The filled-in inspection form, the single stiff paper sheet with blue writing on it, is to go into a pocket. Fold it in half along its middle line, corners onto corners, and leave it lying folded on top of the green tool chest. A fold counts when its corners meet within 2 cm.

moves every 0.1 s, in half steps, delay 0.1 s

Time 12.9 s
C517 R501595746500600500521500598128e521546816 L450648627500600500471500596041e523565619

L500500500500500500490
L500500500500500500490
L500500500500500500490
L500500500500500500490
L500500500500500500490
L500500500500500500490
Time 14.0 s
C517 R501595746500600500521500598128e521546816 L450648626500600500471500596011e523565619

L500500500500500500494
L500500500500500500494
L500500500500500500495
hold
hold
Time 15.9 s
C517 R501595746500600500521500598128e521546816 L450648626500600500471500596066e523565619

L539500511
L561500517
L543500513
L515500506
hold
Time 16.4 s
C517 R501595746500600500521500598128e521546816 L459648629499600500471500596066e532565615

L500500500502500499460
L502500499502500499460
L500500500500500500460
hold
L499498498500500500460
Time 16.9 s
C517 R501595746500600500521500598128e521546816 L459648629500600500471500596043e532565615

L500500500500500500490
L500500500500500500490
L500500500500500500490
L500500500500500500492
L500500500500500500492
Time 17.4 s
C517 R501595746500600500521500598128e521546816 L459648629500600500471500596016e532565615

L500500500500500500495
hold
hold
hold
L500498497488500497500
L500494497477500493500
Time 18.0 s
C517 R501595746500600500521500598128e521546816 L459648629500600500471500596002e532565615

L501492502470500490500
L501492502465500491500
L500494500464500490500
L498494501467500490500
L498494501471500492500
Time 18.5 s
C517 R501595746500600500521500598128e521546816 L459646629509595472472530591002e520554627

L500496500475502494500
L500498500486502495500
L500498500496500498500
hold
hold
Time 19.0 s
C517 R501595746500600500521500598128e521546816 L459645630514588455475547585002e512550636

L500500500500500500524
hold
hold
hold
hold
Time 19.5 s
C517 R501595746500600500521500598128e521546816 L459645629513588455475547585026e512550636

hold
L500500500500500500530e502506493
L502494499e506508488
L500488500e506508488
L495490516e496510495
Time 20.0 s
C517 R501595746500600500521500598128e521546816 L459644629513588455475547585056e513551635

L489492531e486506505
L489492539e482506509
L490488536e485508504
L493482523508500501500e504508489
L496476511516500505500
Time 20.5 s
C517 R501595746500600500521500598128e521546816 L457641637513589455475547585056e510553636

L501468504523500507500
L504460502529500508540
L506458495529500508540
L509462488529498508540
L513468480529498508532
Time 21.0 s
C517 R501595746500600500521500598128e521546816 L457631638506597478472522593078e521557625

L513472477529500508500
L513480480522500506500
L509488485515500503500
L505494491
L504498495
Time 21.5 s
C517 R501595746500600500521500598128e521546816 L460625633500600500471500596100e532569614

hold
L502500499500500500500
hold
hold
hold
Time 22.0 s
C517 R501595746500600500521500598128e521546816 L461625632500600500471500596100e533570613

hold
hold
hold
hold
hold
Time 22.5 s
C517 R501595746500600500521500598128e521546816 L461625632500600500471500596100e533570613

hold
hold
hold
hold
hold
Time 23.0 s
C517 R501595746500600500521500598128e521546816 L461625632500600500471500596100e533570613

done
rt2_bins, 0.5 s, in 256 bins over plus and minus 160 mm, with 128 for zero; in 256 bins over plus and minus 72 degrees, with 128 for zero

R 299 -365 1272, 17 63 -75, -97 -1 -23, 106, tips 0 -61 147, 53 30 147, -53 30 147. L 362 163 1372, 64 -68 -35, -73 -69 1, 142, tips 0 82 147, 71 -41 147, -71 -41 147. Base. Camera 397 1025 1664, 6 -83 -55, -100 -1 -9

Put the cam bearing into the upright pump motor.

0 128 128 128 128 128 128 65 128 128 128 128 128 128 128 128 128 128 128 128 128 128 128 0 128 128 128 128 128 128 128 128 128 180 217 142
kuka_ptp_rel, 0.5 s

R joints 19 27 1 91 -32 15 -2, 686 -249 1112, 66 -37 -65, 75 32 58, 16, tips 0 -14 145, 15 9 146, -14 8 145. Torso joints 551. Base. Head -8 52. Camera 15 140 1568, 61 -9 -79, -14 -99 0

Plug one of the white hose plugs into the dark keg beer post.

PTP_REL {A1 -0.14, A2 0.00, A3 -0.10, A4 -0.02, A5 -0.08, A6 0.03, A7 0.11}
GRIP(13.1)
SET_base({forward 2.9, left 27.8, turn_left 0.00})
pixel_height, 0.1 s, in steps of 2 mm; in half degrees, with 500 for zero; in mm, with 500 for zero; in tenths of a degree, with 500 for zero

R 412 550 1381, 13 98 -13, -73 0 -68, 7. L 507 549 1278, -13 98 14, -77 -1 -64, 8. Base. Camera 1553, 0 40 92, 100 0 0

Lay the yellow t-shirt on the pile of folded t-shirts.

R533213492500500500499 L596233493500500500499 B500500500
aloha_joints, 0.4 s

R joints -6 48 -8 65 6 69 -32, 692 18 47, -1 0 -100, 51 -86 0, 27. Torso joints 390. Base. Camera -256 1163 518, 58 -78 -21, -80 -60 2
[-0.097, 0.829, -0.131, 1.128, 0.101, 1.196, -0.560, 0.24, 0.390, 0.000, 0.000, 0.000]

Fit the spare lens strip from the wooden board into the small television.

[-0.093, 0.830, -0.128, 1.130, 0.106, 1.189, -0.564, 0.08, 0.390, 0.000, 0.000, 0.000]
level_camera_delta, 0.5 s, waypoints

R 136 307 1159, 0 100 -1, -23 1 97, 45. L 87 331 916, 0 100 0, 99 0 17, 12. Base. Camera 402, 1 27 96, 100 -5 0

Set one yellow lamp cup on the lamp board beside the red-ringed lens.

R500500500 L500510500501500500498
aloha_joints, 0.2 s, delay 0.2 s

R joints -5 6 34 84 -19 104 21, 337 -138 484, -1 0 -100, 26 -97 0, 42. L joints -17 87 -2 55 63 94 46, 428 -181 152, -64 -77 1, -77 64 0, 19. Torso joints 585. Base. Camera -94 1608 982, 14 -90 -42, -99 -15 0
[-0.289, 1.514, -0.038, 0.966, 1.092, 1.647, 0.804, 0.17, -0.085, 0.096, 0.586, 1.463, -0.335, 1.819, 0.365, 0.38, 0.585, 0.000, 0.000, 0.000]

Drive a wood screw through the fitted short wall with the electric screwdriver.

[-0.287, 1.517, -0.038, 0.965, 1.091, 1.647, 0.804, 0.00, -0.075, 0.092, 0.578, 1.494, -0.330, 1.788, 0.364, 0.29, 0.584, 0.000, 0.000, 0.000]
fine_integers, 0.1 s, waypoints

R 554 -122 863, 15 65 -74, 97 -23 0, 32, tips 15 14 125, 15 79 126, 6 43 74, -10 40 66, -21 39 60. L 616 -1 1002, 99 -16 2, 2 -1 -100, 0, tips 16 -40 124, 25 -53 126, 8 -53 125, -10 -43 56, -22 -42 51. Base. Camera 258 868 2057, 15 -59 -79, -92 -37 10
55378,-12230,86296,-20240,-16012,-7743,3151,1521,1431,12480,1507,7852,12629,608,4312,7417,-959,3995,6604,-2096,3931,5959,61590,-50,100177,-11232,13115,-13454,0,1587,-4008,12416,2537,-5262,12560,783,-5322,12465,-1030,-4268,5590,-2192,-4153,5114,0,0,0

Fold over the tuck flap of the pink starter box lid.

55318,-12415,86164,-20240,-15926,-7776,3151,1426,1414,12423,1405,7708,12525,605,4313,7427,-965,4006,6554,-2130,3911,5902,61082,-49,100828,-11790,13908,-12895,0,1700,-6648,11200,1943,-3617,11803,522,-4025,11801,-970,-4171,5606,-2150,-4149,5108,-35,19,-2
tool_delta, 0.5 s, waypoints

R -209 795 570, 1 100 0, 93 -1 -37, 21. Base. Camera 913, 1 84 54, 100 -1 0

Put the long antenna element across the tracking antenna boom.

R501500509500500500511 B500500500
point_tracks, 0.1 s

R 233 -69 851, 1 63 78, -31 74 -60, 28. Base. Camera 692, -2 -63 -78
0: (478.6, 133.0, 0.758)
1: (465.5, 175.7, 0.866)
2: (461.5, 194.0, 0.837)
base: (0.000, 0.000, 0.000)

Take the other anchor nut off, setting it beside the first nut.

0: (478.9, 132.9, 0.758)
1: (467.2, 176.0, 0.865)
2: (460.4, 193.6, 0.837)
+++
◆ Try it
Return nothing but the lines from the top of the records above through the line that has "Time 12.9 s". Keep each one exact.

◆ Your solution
The filled-in inspection form, the single stiff paper sheet with blue writing on it, is to go into a pocket. Fold it in half along its middle line, corners onto corners, and leave it lying folded on top of the green tool chest. A fold counts when its corners meet within 2 cm.

moves every 0.1 s, in half steps, delay 0.1 s

Time 12.9 s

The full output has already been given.